第341話 果樹用棚をお願いする
カーン、カーンと、金槌の叩く音が響く。
ネドリたち、獣人の村の北側、エイデンの山の麓には、ドワーフ独自の家や作業場が連なっている。ここに住みついてそれほど経っていないのに、すっかりドワーフの家が馴染んでいる。
作業場の入口は、開けっ放し。奥の作業場の方は相当熱いのかもしれない。かなり騒々しい音が聞こえてきて、まさに、鍛冶屋って感じだ。
最近は、ダンジョンに行く獣人が多くて、武器や防具、そのメンテナンスに忙しいらしい。
そのメンテナンスに使う素材となる金属を、どこで手に入れてるのか気になって聞いてみたら、ダンジョンで採掘できるらしく、獣人たちに依頼しているらしい。
……ダンジョン、なんでもアリだな、と思った(自分で入ろうとは思わない)。
今日は、ドワーフのヘンリックさんに、黒ポットや、苺用のプランターを置くための棚や、シャインマスカット用の大きな果樹用の棚のことを相談しにやってきたのだ。
小さな棚くらいだったら、私でも作れるには作れるだろう。でも、どうせだったら、上手い人に作ってもらった方が、いい物ができるはず。

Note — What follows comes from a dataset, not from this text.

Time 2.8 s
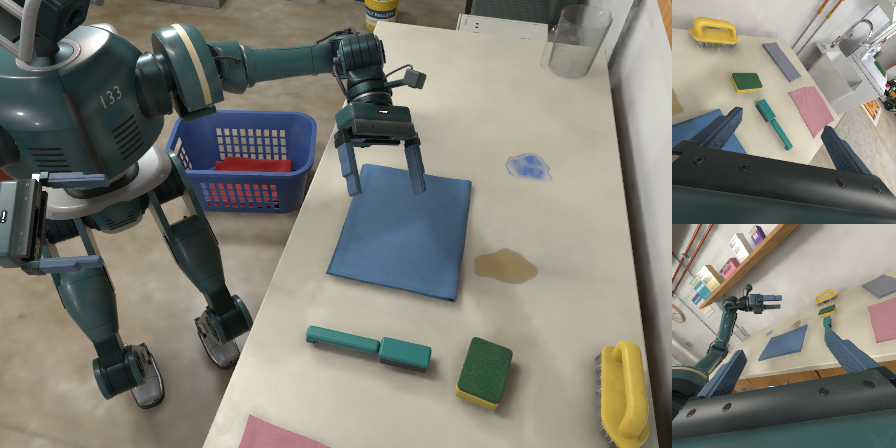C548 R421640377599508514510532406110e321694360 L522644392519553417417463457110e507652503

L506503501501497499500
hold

ちなみに、鍛冶を任せるんだったら、ヘンリックさんが一番なのは当然。しかし、こと、木工で果樹用の棚を作ってもらうとなると、誰にお願いしたものか、となる。
一応、彼がドワーフたちのリーダーってこともあるし、誰が何が得意なのか、というのも把握しているはずだ。
「こんにちは~、ヘンリックさん、いらっしゃいます~?」
テンポよく打つ金槌の音を止めるのを申し訳なく思いながらも、作業場の中へと声をかける。しかし、金槌の音は止まらない。
「ヘンリックさ~ん?」
「あー? おや、サツキ様じゃないですかい」
「忙しいところ、ごめんなさいね」
額の汗を拭いながら現れたヘンリックさん。その後から、もう一人、ドワーフではなく、狼獣人の若者が出てきて、ペコリと頭を下げた。
村人の多くは狩りや農作業をしている者がほとんど。彼は鍛冶に興味があるのか、ヘンリックさんの手伝いでもしているんだろうか。
多くの狼獣人の男性が比較的大柄でガッシリしているのに対して、この若者は、まだ大人の身体になりきれていない、ひょろりとした感じだ。
「ちょっとお願いがあって……」
私はヘンリックさんに、黒ポットやプランター、果樹用の棚を作りたいことを伝え、木工の得意なドワーフがいればお願いしたいのだけれど、という話をした。
「なんでぇ、なんでぇ、そんなことですかい。だったら、オース、その小さい方の棚だったら、お前さんでも作れるだろう?」
オースと呼ばれた狼獣人の若者は、少し考えた後、コクリと頷いた。
聞くところによると、元々、彼の祖父は獣人の村のなんでも屋(鍛冶も木工もやる)だったらしい。残念ながら、その祖父は2、3年前に亡くなってしまったそうだが、祖父の技を近くで見てきたせいか、オースくんはまだ若いのにそこそこの腕前らしい。
「大きな棚は一人じゃ無理だろうから、木工の得意なエトムントに話をしておきますが、小さい棚ぐれぇなら、オースでも十分でさぁ」
「お願いします! あ、料金の方は」
「いやいやいや、サツキ様から、金なんか貰えませんって」
「ダメダメ、ちゃんと対価は払わせてよ」
結局、押し問答の末、ドワーフにはお金ではなく、お酒、オースくんにお酒ってわけにもいかないので、彼にはお小遣い程度のお金を渡すことに。
タダ働きはいかんですよ。
とりあえず、お酒に関しては、アルコール度数の高そうなのであれば、問題なさそうなので、今度、買い出しの時にいいヤツを探しておこうと思った。
ついでに、ビャクヤたちの山の上の巣のあるあたりで、なんかいい金属、探しておこうかな、と思ったのは、内緒だ。